Skip to main content
Version: v0.9.8

Disaster Recovery

As a multi cluster orchestrator, Nova can help with Day-2 orchestration needs of applications running on a fleet of clusters it manages (in addition to Day-0 static and dynamic scheduling of workloads that we’ve seen in the prior sections).

Automation of the disaster recovery of databases is one such application need that is implemented by Nova through a Kubernetes-native approach. This feature allows the Nova administrator to specify a sequence of steps that would need to be enacted when a failure is detected in its fleet. Such a failure could be a cluster-level failure, zone failure or a region failure. As soon as an alert capturing this failure is received by Nova, a Recovery Plan consisting of a sequence of recovery steps, is executed by the Nova control plane.
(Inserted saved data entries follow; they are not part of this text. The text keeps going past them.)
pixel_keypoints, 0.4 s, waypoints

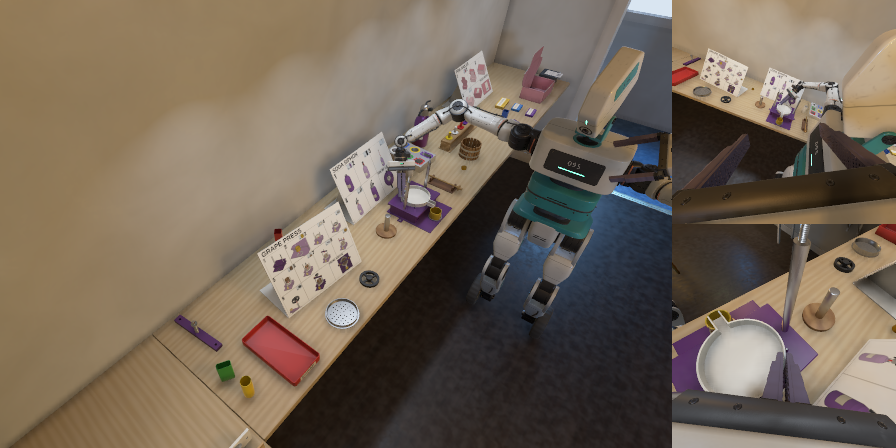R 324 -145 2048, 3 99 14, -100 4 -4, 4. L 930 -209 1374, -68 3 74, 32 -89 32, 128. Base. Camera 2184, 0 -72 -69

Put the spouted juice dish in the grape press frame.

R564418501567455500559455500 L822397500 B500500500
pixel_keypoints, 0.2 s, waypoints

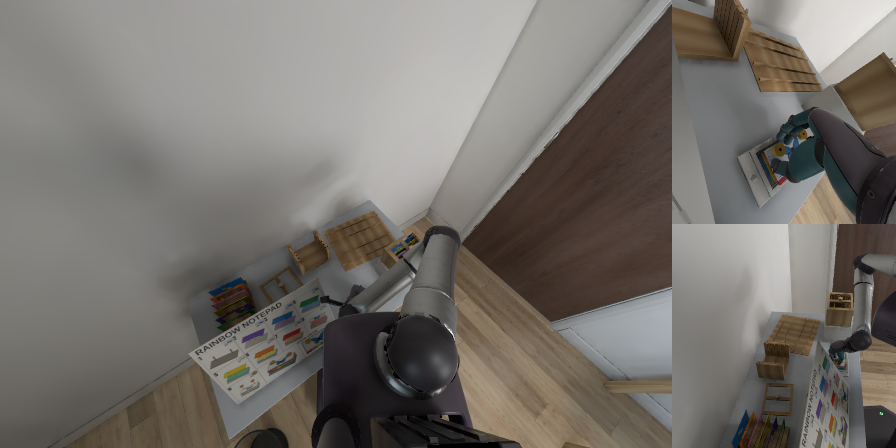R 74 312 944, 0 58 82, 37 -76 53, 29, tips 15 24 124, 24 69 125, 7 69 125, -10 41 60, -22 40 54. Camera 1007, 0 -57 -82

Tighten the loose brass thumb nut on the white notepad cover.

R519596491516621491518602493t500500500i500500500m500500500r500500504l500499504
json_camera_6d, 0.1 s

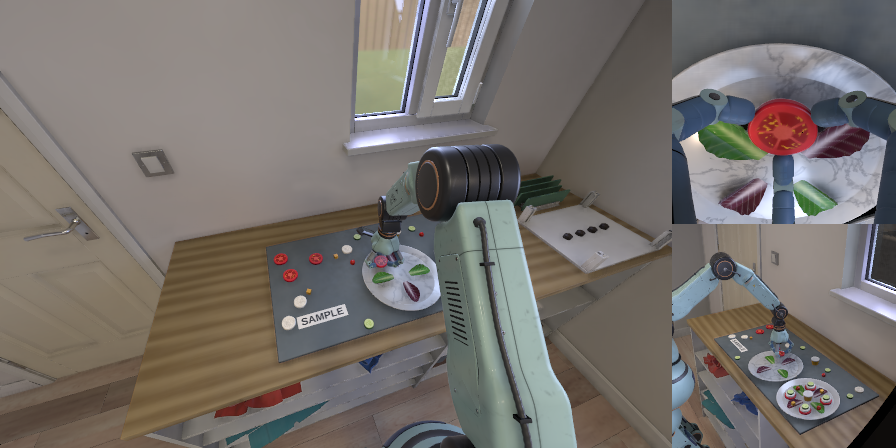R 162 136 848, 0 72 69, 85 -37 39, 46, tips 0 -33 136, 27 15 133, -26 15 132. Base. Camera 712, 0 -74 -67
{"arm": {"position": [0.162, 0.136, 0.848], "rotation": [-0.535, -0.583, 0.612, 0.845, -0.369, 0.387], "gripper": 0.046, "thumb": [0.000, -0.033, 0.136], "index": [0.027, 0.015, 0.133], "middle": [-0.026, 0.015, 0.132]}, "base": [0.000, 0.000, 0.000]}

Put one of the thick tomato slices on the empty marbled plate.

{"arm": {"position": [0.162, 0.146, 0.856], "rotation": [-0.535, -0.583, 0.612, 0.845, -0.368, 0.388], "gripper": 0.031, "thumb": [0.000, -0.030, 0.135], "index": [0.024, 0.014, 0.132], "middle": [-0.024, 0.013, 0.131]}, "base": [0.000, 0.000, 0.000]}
In the following sections, we describe the three key CRDs that Nova's disaster recovery framework is built around: ReceivedAlert, RecoveryPlan, and RecoveryRun. These CRDs work in tandem to monitor, plan, and execute disaster recovery strategies. RecoveryPlan is a user-defined plan that is matched to an incoming ReceivedAlert and results in started RecoveryRun.

ReceivedAlert

The ReceivedAlert CRD tracks incoming alerts within the Kubernetes cluster. It functions as the initial point of contact for the Nova disaster recovery system, capturing and recording alerts that may necessitate recovery actions.

  • Kind: ReceivedAlert
  • Function: Tracks and records incoming alerts.
  • Usage: When an alert from alerting system (such as Alertmanager in Prometheus) is received, a ReceivedAlert resource is created, storing the details of the alert.
apiVersion: recovery.elotl.co/v1alpha1
kind: ReceivedAlert
metadata:
name: example-received-alert
spec:
labels:
key: value
status:
processed: false

RecoveryPlan

The RecoveryPlan CRD allows users to define specific recovery strategies. It's a user-created resource that outlines the steps to be taken in response to different types of alerts.

  • Kind: RecoveryPlan
  • Function: Defines the recovery steps for different alerts.
  • Usage: Users create RecoveryPlan resources to specify how the system should respond to various alerts.
apiVersion: recovery.elotl.co/v1alpha1
kind: RecoveryPlan
metadata:
name: example-recoveryplan
spec:
alertLabels:
severity: critical
app: my-app
steps:
- type: readField
readField:
apiVersion: v1
resource: pods
namespace: default
name: my-pod
fieldPath: spec.containers[0].image
outputKey: podImage
title: Read Pod Image
- type: patch
patch:
apiVersion: v1
resource: pods
namespace: default
name: my-pod
override:
fieldPath: spec.containers[1].image
value:
raw: "{{ .Values.podImage }}"
patchType: "application/json-patch+json"
title: Update Second Container Image
- type: job
job:
template:
spec:
containers:
- name: update-notification
image: busybox
command: ['sh', '-c', 'echo Updating to image {{ .Values.podImage }}']
restartPolicy: OnFailure
title: Notify Image Update

RecoveryRun

The RecoveryRun CRD represents the execution of a disaster recovery process. It is triggered based on a matching RecoveryPlan for a given ReceivedAlert.

  • Kind: RecoveryRun
  • Function: Manages and tracks the execution of recovery processes.
  • Usage: When a ReceivedAlert matches a RecoveryPlan, a RecoveryRun is initiated to carry out the specified recovery steps.
apiVersion: recovery.elotl.co/v1alpha1
kind: RecoveryRun
metadata:
name: example-recoveryrun
spec:
alertSpec:
name: critical-alert
labels:
severity: critical
app: my-app
steps:
- type: readField
readField:
apiVersion: v1
resource: pods
namespace: default
name: my-pod
fieldPath: spec.containers[0].image
outputKey: podImage
- type: patch
patch:
apiVersion: v1
resource: pods
namespace: default
name: my-pod
override:
fieldPath: spec.containers[1].image
value:
raw: "{{ .Values.podImage }}"
patchType: "application/json-patch+json"
- type: job
job:
template:
spec:
containers:
- name: update-notification
image: busybox
command: ['sh', '-c', 'echo Updating to image {{ .Values.podImage }}']
restartPolicy: OnFailure
status:
phase: Completed
values:
podImage: "example-image:v1"
conditions:
- type: Success
status: "True"
lastProbeTime: "2024-01-03T12:34:56Z"
lastTransitionTime: "2024-01-03T12:34:56Z"
reason: Completed
message: Recovery step completed successfully

Workflow

  1. Alert Reception: A ReceivedAlert is created when an alert is received.
  2. Plan Matching: The system matches the ReceivedAlert to an appropriate RecoveryPlan.
  3. Recovery Execution: A RecoveryRun is initiated to execute the recovery steps defined in the matched RecoveryPlan.

This framework ensures a streamlined and flexible approach to managing disaster recovery in Kubernetes environments.